Peran Operasi Modifikasi Cuaca dalam Menciptakan Hujan Buatan

  • 16 Sep 2026 08:06 WIB
  •  Pontianak

RRI.CO.ID, Pontianak - Beberapa waktu belakangan, warga Pontianak harus menghadapi tantangan berat akibat kabut asap pekat yang bersumber dari kebakaran hutan dan lahan. Di tengah kekhawatiran yang meningkat terhadap kualitas udara yang memburuk bagi kesehatan, langit Pontianak akhirnya dijatuhi berkah berupa hujan deras dengan durasi yang cukup panjang. Peristiwa alam ini langsung memicu perbincangan hangat di tengah masyarakat mengenai efektivitas dan peran penting Operasi Modifikasi Cuaca atau hujan buatan dalam membantu menyelamatkan kota dari cengkeraman polusi asap.

Mengutip penjelasan teknis dari kajian klimatologi Badan Riset dan Inovasi Nasional (BRIN) serta literatur meteorologi dalam Journal of Applied Meteorology and Climatology, proses terjadinya hujan buatan melalui Operasi Modifikasi Cuaca (OMC) dilakukan dengan mengerahkan pesawat khusus untuk menaburkan bahan higroskopis—seperti garam natrium klorida (NaCl)—ke dalam awan potensial jenis Cumulus yang kaya uap air. Garam tersebut berfungsi sebagai inti kondensasi buatan yang mempercepat proses penggabungan butir-butir air di dalam awan, sehingga massa air menjadi cukup berat dan jatuh ke bumi sebagai hujan deras yang efektif membersihkan udara dari partikel polusi serta membantu memadamkan karhutla.

Operasi Modifikasi Cuaca bukanlah sekadar rekayasa biasa, melainkan penerapan teknologi atmosfer yang terukur dan berbasis sains. Lembaga berwenang biasanya memanfaatkan metode penyemaian awan dengan menaburkan bahan higroskopis, seperti garam khusus, ke dalam awan potensial guna mempercepat proses kondensasi dan pembentukan butir hujan. Terkait efektivitas metode ini dalam situasi darurat, sebuah studi dalam jurnal Environmental Science and Policy mencatat bahwa "cloud seeding operations serve as a critical emergency intervention to induce precipitation, effectively scavenging particulate matter and significantly reducing air pollution levels during severe haze episodes." Hal ini menegaskan bahwa intervensi hujan buatan berfungsi sebagai pembersih udara alami yang sangat andal untuk merontokkan partikel polutan berbahaya dari atmosfer.

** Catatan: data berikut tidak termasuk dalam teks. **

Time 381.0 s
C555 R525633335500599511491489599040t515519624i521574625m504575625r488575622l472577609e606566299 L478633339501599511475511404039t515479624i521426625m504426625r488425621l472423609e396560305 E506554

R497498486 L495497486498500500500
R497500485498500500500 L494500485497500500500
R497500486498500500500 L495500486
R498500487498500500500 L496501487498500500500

Turunnya hujan lebat berdurasi panjang di Pontianak hari ini tentu memberikan dampak langsung yang sangat krusial bagi upaya mitigasi karhutla. Air hujan yang turun tidak hanya berfungsi memadamkan sisa-sisa titik panas di lahan gambut yang sulit dijangkau tim darat, tetapi juga bertindak sebagai pencuci udara alami yang mengikat debu serta partikel asap mikroskopis. Dengan pulihnya kualitas udara, risiko lonjakan kasus infeksi saluran pernapasan akut di tengah masyarakat dapat ditekan secara signifikan sekaligus memulihkan aktivitas warga secara perlahan.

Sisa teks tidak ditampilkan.